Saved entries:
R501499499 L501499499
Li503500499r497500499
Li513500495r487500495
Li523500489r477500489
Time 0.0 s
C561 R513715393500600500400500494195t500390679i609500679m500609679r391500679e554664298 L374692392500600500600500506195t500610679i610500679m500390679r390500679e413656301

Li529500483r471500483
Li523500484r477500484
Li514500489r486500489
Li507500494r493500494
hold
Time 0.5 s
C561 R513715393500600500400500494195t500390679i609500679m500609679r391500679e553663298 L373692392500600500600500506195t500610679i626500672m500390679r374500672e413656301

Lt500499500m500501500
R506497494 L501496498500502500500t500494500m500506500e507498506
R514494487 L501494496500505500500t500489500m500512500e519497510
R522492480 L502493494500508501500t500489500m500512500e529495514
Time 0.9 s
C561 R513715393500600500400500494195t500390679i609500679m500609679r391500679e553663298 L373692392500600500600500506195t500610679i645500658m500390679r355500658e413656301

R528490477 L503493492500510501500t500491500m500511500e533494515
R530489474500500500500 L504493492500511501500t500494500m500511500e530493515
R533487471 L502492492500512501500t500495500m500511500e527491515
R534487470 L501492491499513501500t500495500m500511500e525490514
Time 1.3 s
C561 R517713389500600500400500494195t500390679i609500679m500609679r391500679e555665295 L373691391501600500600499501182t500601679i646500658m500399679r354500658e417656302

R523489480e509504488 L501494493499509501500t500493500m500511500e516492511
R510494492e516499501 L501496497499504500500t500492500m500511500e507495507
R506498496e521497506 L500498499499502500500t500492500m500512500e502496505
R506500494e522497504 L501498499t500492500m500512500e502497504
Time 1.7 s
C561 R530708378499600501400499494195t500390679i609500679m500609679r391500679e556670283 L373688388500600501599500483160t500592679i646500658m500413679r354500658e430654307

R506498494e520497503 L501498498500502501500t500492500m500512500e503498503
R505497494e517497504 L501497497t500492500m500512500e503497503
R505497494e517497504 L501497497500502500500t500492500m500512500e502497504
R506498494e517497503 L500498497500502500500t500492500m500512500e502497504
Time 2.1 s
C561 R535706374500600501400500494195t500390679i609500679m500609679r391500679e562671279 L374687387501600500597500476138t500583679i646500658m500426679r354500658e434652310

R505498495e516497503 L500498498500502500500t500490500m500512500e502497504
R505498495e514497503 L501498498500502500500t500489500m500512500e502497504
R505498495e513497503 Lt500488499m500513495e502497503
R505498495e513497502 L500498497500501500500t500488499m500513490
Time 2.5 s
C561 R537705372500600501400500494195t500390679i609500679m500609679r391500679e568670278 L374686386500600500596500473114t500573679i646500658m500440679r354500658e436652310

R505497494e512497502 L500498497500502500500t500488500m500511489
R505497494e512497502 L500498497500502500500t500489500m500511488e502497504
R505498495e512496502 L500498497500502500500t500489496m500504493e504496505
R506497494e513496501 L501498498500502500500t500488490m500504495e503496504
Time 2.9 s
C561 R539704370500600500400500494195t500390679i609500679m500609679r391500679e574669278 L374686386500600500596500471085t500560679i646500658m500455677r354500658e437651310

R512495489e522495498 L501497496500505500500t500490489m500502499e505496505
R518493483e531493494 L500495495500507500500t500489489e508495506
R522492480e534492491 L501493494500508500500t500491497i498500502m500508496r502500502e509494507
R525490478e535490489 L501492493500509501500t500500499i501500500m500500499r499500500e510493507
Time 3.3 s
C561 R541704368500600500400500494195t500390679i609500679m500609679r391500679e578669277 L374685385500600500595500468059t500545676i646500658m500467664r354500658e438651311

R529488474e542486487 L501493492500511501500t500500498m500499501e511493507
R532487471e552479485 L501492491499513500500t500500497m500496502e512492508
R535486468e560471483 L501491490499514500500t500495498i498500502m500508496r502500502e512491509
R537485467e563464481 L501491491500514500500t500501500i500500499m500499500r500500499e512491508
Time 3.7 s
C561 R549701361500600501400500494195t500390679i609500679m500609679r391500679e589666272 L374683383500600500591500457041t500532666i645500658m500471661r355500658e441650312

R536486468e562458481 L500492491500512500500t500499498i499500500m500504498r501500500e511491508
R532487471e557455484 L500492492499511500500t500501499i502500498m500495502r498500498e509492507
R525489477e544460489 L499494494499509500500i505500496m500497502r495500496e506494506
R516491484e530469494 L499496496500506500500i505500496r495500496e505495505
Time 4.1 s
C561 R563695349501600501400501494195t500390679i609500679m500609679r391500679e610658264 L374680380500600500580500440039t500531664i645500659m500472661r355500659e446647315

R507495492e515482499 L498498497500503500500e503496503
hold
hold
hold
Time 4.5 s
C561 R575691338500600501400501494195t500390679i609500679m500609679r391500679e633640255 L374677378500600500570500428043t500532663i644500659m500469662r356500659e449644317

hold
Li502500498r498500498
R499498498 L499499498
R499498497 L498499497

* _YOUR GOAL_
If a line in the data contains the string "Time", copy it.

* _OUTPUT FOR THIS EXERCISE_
Time 0.0 s
Time 0.5 s
Time 0.9 s
Time 1.3 s
Time 1.7 s
Time 2.1 s
Time 2.5 s
Time 2.9 s
Time 3.3 s
Time 3.7 s
Time 4.1 s
Time 4.5 s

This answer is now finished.